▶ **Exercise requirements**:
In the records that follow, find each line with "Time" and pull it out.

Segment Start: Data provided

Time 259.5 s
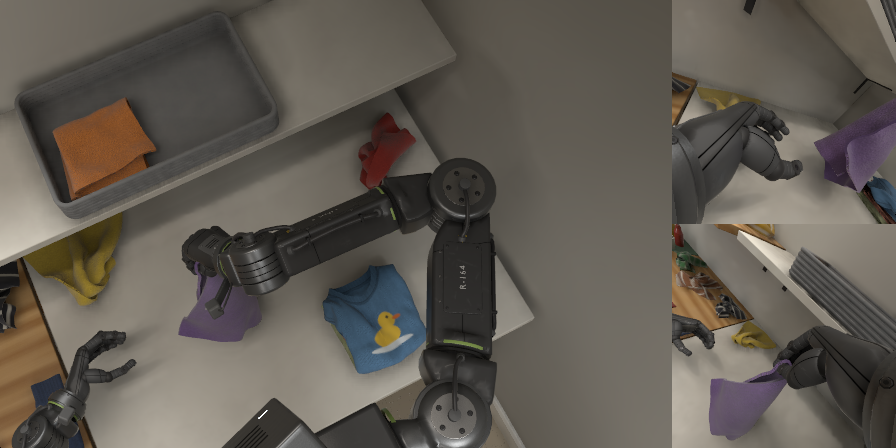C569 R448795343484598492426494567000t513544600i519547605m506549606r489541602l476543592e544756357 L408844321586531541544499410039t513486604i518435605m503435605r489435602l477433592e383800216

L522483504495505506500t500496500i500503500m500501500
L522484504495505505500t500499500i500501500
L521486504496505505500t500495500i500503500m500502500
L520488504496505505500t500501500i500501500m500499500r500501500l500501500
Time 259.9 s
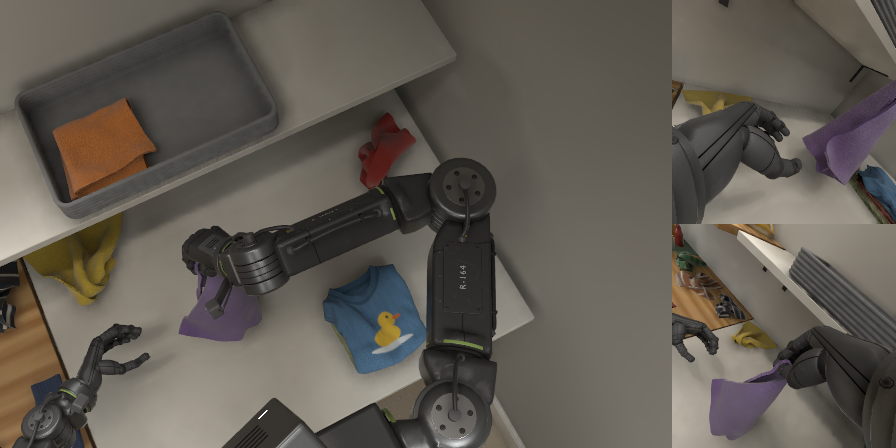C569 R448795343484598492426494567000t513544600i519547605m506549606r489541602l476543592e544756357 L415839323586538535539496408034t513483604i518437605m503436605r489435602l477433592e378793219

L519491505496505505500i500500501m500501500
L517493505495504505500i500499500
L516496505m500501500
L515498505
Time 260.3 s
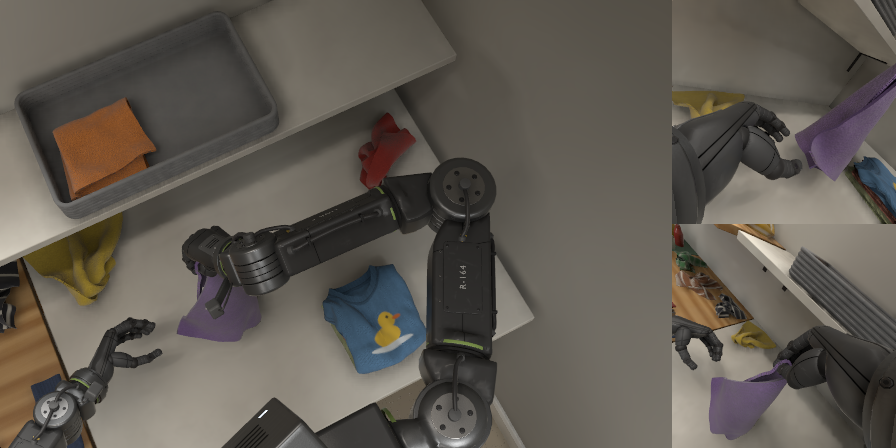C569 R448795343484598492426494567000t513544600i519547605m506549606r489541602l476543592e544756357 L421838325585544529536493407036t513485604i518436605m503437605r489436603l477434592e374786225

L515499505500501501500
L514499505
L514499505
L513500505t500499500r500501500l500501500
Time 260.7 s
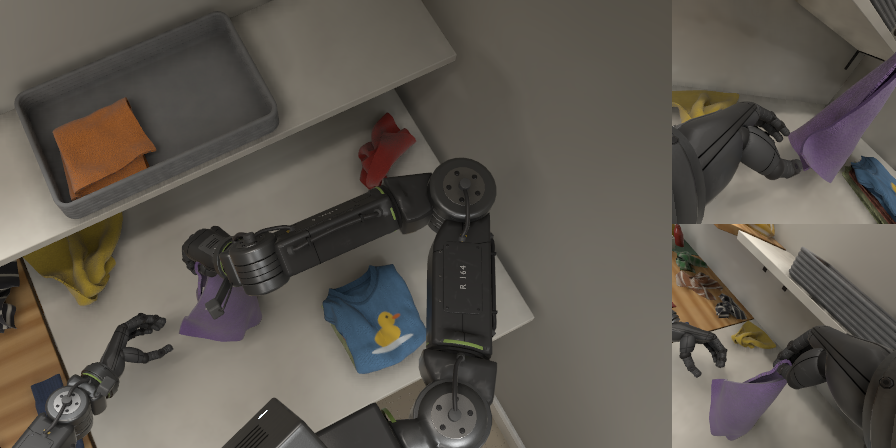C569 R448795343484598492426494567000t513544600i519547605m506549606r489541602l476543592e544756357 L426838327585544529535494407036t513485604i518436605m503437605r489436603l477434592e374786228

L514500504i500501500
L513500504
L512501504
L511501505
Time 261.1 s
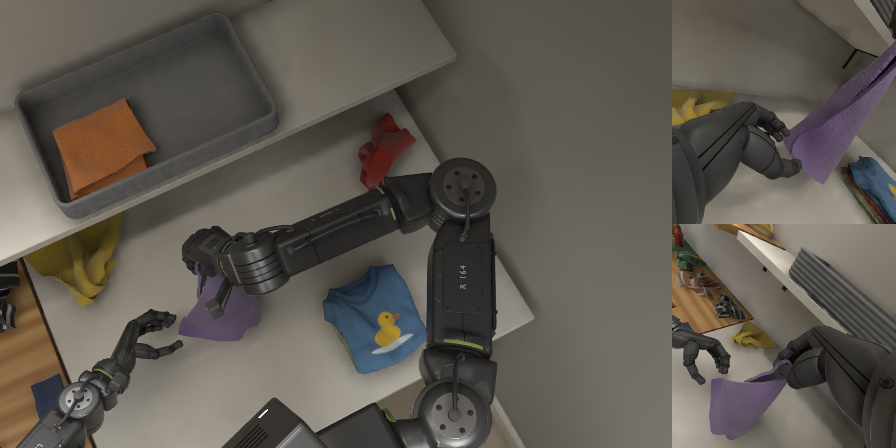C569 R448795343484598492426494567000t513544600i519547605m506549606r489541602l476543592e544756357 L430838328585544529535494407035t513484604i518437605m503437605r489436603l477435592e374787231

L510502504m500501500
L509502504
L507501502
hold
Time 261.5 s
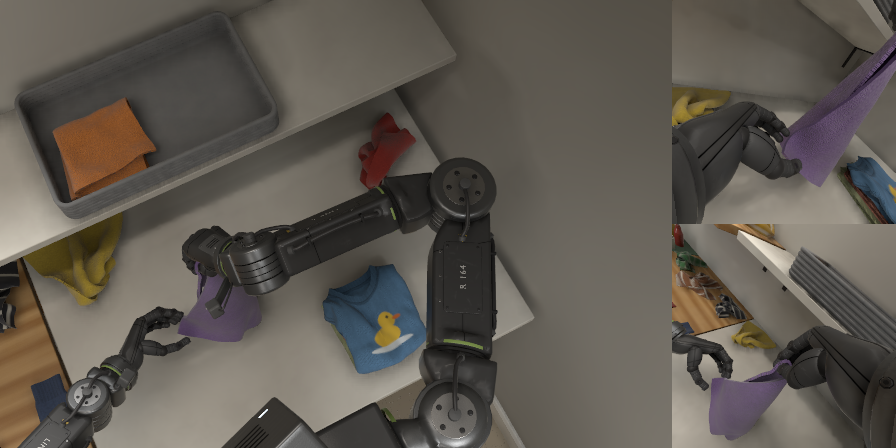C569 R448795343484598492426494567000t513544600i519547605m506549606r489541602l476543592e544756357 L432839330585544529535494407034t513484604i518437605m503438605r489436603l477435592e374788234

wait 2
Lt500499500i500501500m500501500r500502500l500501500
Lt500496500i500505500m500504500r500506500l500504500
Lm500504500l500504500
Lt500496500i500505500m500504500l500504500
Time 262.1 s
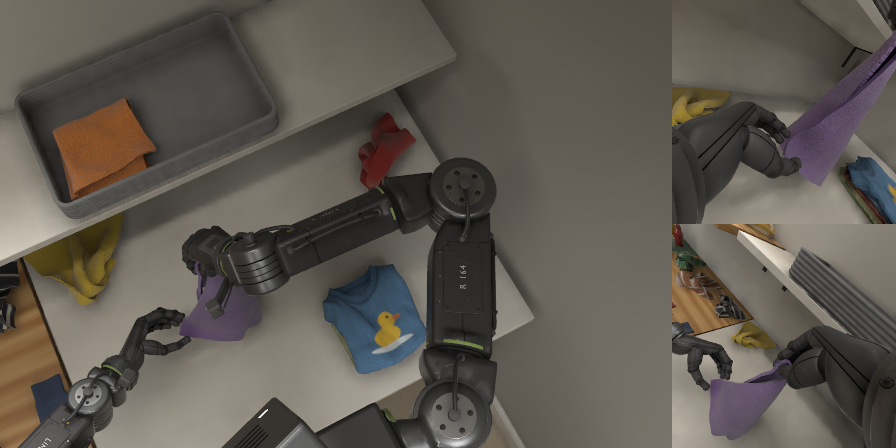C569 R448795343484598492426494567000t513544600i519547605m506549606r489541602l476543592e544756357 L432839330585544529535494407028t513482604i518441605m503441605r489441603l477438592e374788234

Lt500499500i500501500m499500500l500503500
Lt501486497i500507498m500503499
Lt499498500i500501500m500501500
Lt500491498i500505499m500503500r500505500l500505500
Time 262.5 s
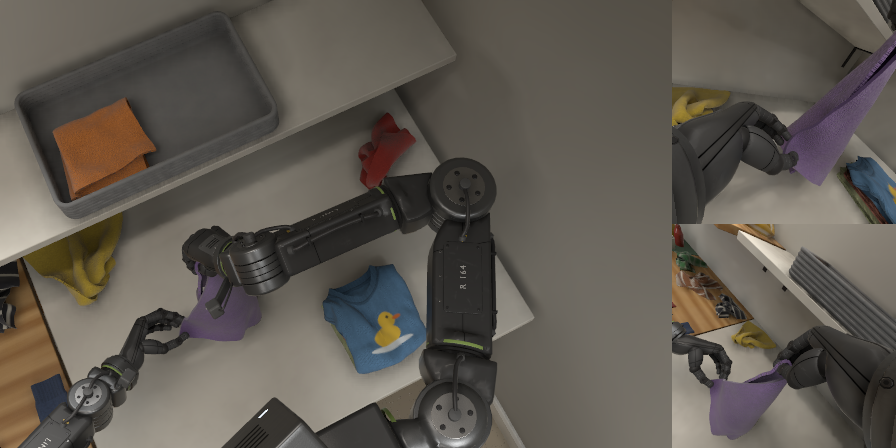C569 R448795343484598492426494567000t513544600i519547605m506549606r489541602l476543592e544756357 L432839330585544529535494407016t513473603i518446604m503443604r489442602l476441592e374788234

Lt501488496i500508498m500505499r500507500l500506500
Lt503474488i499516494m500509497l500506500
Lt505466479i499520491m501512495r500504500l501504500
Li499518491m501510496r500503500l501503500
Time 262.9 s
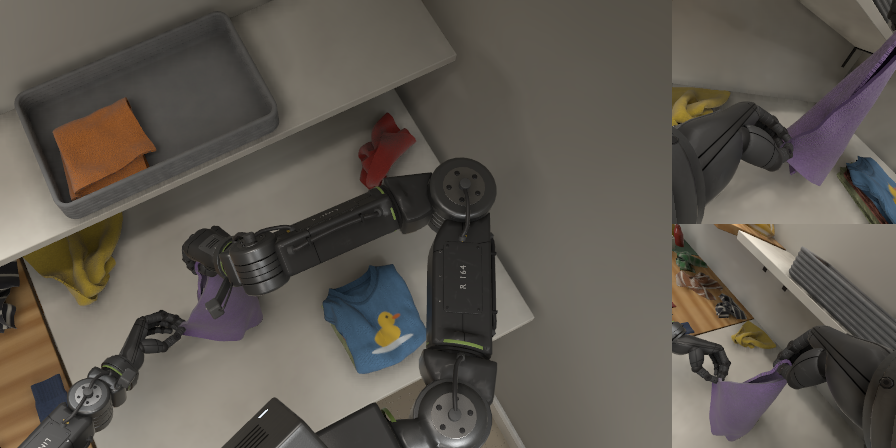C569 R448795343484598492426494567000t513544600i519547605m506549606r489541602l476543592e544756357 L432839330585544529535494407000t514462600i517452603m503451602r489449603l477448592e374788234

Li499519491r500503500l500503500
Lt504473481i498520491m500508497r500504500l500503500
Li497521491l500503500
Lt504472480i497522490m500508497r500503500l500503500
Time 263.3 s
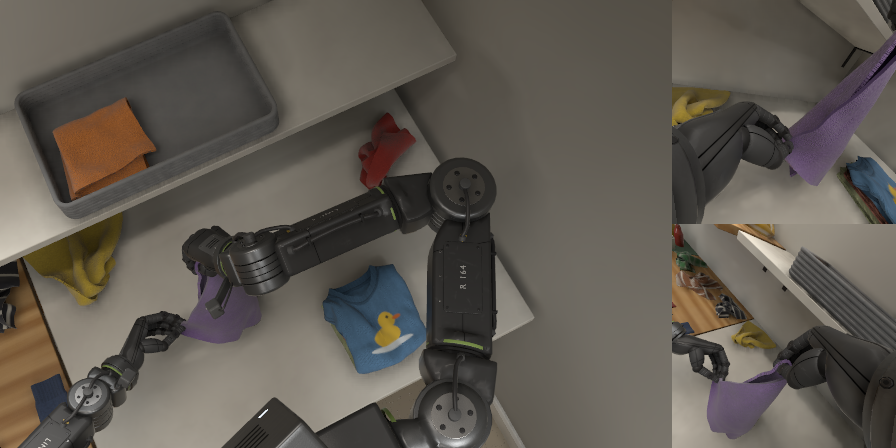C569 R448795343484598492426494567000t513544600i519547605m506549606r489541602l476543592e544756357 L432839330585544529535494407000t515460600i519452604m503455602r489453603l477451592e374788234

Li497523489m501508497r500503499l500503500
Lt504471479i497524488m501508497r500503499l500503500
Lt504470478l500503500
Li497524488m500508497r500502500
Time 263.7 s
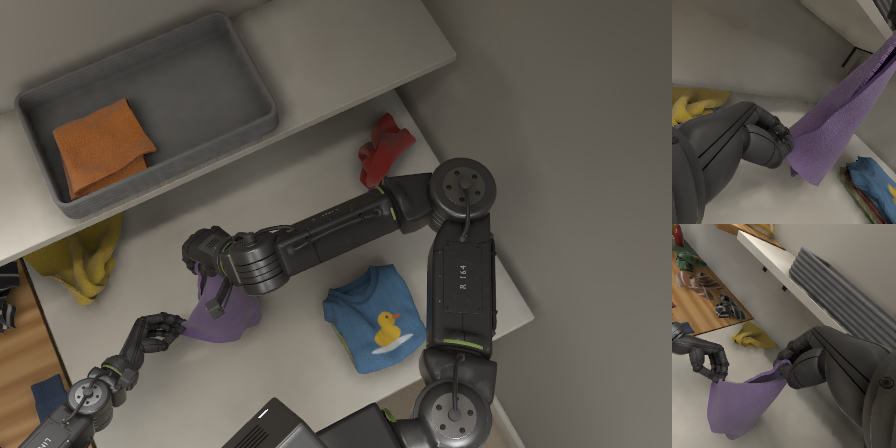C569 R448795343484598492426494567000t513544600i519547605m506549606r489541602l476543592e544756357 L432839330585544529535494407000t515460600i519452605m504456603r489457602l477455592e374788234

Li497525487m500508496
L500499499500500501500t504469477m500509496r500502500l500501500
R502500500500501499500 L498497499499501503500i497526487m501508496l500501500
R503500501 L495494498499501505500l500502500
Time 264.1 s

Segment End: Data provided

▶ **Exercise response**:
Time 259.5 s
Time 259.9 s
Time 260.3 s
Time 260.7 s
Time 261.1 s
Time 261.5 s
Time 262.1 s
Time 262.5 s
Time 262.9 s
Time 263.3 s
Time 263.7 s
Time 264.1 s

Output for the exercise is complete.